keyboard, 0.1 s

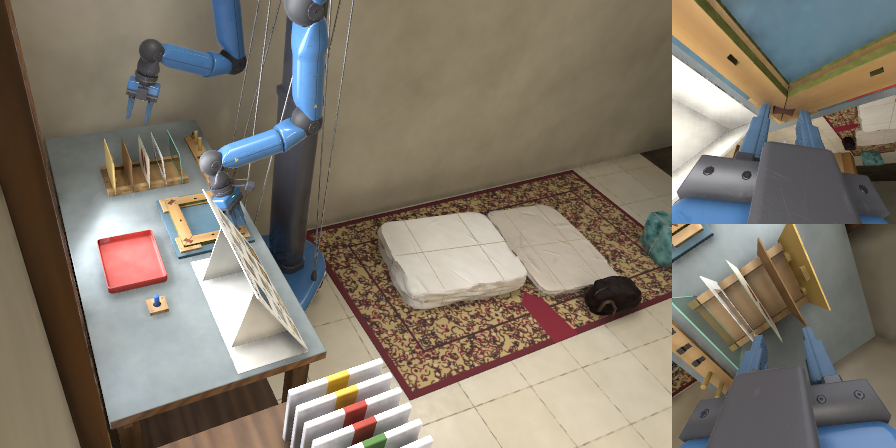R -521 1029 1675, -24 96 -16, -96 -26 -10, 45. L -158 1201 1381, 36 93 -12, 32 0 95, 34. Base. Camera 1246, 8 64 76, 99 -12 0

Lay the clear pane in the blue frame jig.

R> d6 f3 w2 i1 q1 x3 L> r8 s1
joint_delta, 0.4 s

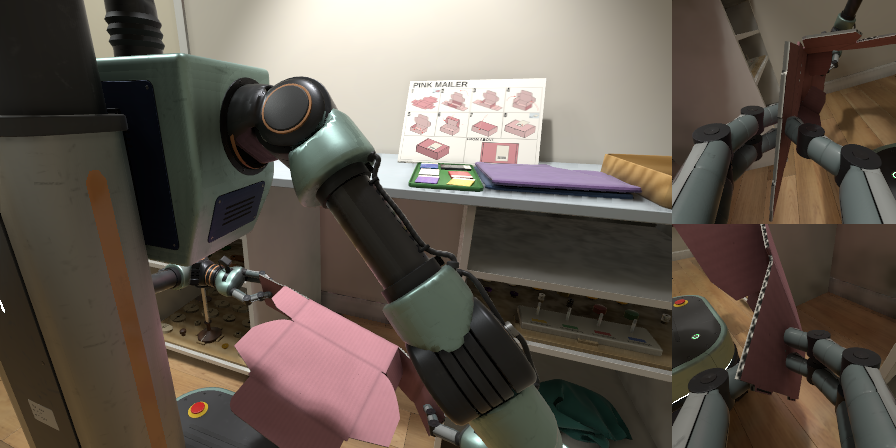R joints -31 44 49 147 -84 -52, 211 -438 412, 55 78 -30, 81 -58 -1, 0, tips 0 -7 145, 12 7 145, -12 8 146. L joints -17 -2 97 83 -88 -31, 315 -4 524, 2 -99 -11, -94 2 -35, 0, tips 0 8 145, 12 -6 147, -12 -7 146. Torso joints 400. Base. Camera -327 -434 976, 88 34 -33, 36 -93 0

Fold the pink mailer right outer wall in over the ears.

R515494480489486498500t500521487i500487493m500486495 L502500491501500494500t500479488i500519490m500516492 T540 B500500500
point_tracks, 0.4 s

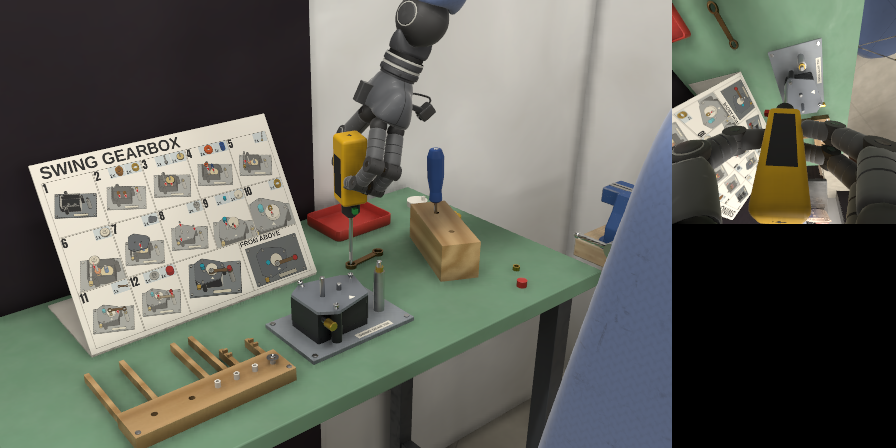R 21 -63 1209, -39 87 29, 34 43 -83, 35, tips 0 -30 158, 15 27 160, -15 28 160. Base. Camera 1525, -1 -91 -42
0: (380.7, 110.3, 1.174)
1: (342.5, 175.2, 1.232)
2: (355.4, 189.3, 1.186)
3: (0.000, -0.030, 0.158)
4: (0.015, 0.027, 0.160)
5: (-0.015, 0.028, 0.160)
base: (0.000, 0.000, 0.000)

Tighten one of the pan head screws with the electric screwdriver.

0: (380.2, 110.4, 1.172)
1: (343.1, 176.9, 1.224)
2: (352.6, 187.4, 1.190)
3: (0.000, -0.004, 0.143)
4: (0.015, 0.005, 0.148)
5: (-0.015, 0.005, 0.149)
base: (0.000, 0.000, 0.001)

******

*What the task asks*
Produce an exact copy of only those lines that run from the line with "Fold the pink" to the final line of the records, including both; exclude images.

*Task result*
Fold the pink mailer right outer wall in over the ears.

R515494480489486498500t500521487i500487493m500486495 L502500491501500494500t500479488i500519490m500516492 T540 B500500500
point_tracks, 0.4 s

R 21 -63 1209, -39 87 29, 34 43 -83, 35, tips 0 -30 158, 15 27 160, -15 28 160. Base. Camera 1525, -1 -91 -42
0: (380.7, 110.3, 1.174)
1: (342.5, 175.2, 1.232)
2: (355.4, 189.3, 1.186)
3: (0.000, -0.030, 0.158)
4: (0.015, 0.027, 0.160)
5: (-0.015, 0.028, 0.160)
base: (0.000, 0.000, 0.000)

Tighten one of the pan head screws with the electric screwdriver.

0: (380.2, 110.4, 1.172)
1: (343.1, 176.9, 1.224)
2: (352.6, 187.4, 1.190)
3: (0.000, -0.004, 0.143)
4: (0.015, 0.005, 0.148)
5: (-0.015, 0.005, 0.149)
base: (0.000, 0.000, 0.001)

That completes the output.